A need. A need to control something. Our time. Our future. Our money. Our relationships. Our thoughts. Even our emotions. We don’t always say it out loud, but we feel it when plans change suddenly, when people act unpredictably, or when life refuses to move in the direction we expected.
That uncomfortable feeling in your chest when things go “off plan” — that’s control trying to survive.
This article is not about becoming more powerful or dominant. It’s about understanding why the human mind craves control, how this craving shapes our decisions, and how we can use control wisely instead of letting it quietly destroy our peace.
I’m not a psychologist. I’m just someone who thinks, observes, reads, fails, and reflects — like many of you. So this is not a perfect explanation. It’s a real one.
When we talk about control, we usually imagine something negative. Control freak. Manipulation. Dominance. Rigid behavior.
But control itself is not bad. Control is simply the mind’s attempt to create safety. At its core, control means: “If I can predict what will happen, I can prepare myself.”
That’s it. Our brain evolved in dangerous environments. Uncertainty meant death. Knowing what comes next meant survival. Even today, the same ancient system runs quietly in the background.

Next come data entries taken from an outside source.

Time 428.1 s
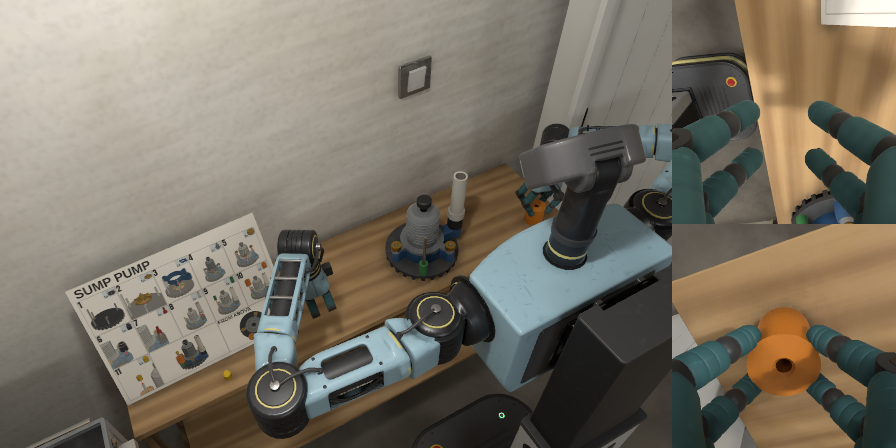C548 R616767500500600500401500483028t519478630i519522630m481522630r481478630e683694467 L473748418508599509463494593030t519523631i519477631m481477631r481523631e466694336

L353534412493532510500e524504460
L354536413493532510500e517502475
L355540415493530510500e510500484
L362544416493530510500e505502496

So when life feels unpredictable, the mind tries to tighten its grip. It wants: Clear plans. Fixed outcomes. Reliable people. Stable routines. Not because we are weak — but because uncertainty feels like a threat.
Let’s be honest. Most of life is out of our control. We don’t control: When people leave. When opportunities disappear. When health issues arise. When luck turns against us. That truth is uncomfortable. So the mind does something clever — it creates micro-controls.
We control: Our schedule. Our phone. Our diet. Our appearance. Our opinions.
These small controls give us a feeling of stability in a world that doesn’t promise any. It’s like holding onto a steering wheel, even when the road is unpredictable.
Anxiety often comes from one place: “What if something goes wrong and I can’t handle it?”
Control tries to answer that fear. If I plan enough, If I prepare enough, If I think ahead enough. Then maybe… nothing bad will happen. That’s why anxious people often overthink, overplan, or overwork. It’s not obsession. It’s self-protection.
This part is rarely talked about. Control is tied to who we think we are. “I’m the responsible one.” “I’m the planner.” “I’m the one who keeps things together.” When control becomes identity, letting go feels like losing ourselves.
That’s why some people struggle deeply when: They retire. They lose authority. Their children grow independent. Their role changes. They’re not just losing control — they’re losing meaning.
Control helps — until it doesn’t. There is a point where control turns against us.
Life is fluid. Control prefers straight lines.When we try to force life into fixed patterns, we become rigid.
Rigid thinking sounds like: “This should not happen”. “People must behave this way”. “I can’t accept this outcome”. Rigidity creates suffering because reality doesn’t negotiate.
People don’t like being controlled. Even when control comes from care, it often feels like pressure. You might think: “I just want what’s best for them.”
But the other person feels: “I’m not trusted.” Over time, control creates distance, resistance, and emotional shutdown. Love needs space. Control shrinks it.
Trying to control everything is tiring. Constant thinking. Constant monitoring. Constant adjusting.
It leads to: Mental fatigue. Burnout. Irritability. Emotional numbness. The mind was never meant to run a full-time control operation.
Here’s a hard truth: Control does not guarantee peace. Sometimes the most controlled lives are the most anxious.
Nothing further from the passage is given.